/nm_demographics

Analysis for quantifying differences in deviation scores across demographic groups

Primary LanguageJupyter NotebookGNU General Public License v3.0GPL-3.0

nm_demographics

Analysis scripts and figures for our paper (link to be added post peer review) measuring racial bias in normative models of brain structure.

To which reference class do you belong?
Measuring racial fairness of reference classes with normative modeling.

S. Rutherford, T. Wolfers, C. Fraza, N.G. Harnett, C.F. Beckmann, H.G. Ruhe, A.F. Marquand. (2024)

Abstract:

Reference classes in healthcare establish healthy norms, such as pediatric growth charts of height and weight, and are used to chart deviations from these norms which represent potential clinical risk. How the demographics of the reference class influence clinical interpretation of deviations is unknown. Using normative modeling, a method for building reference classes, we evaluate the fairness (racial bias) in reference models of structural brain images that are widely used in psychiatry and neurology. We test whether including “race” in the model creates fairer models. We predict self-reported race using the deviation scores from three different reference class normative models, to better understand bias in an integrated, multivariate sense. Across all of these tasks, we uncover racial disparities that are not easily addressed with existing data or commonly used modeling techniques. Our work suggests that deviations from the norm could be due to demographic mismatch with the reference class, and assigning clinical meaning to these deviations should be done with caution. Our approach also suggests that acquiring more representative samples is an urgent research priority.

Figure 1: Overview of analysis workflow.

A) Normative models of brain structure were used to generate deviation scores. Three normative models were fit (pre-trained, race not included, and race included) representing two different reference classes and two sets of covariates. B) Normative models were estimated for all regions in the Destrieux atlas, a commonly used anatomical brain parcellation. C) The effect of self-reported race on the distribution of normative modeling deviation scores was quantified across all three normative models. D) Self-reported race was predicted using normative modeling deviation scores as features.

Figure 2: Summary of normative model deviation scores
across all three reference classes (pre-trained, race not included, and race included)
in HCP and UKB datasets.

A) Average (mean) deviations for all brain regions within all racial groups (columns). B) Percentage of extreme deviations (positive and negative) for all brain regions within all racial groups (columns).

Figure 3: Group differences - errors and deviations.

A) Residual errors and B) Deviation scores across all three reference classes (pre-trained, race not modeled, and race modeled) in HCP and UKB. The t-statistic is plotted where White individuals are group one, and Asian or Black individuals are group two. Light colors (positive t-stat) represent larger residual errors or deviations in White individuals and dark colors (negative t-stat) represent larger residual errors or deviations in Asian or Black individuals. Brain regions with statistically significant group differences after multiple comparison correction (FDRcorr p < 0.05) are shown.

Figure 4: Prediction of self-reported race.

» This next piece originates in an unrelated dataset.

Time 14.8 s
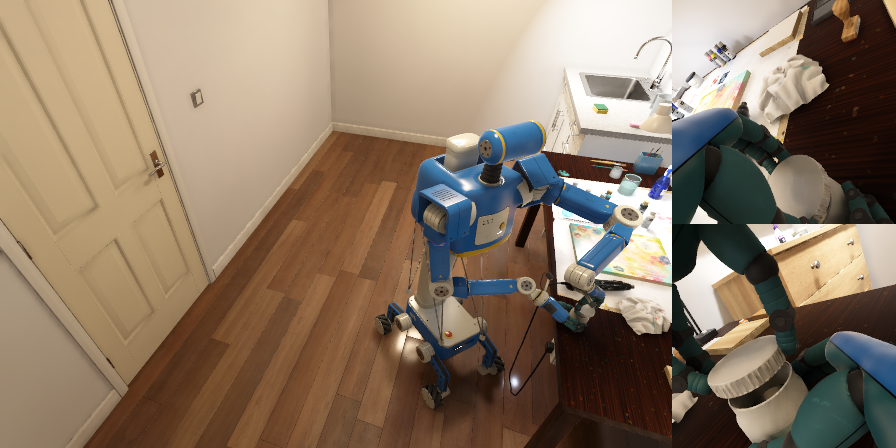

A) In HCP and B) in UKB datasets using deviation scores from three different reference class normative models (pre-trained, race not included, and race included) as features. Performance is evaluated with confusion matrices, receiver operator characteristic (ROC) curves, and Area under the ROC curve (AUC). For the confusion matrix interpretation, the diagonal elements show where predicted label == true label, and the off-diagonal elements show mislabeled (predicted label != true label). The confusion matrices were normalized by the true labels to show ratios rather than counts. For interpreting the receiver operator characteristic (ROC) curves, we plot the performance across 5-fold cross validation (lighter colors, thin lines) and the also the mean across all folds (darker colors, thicker lines).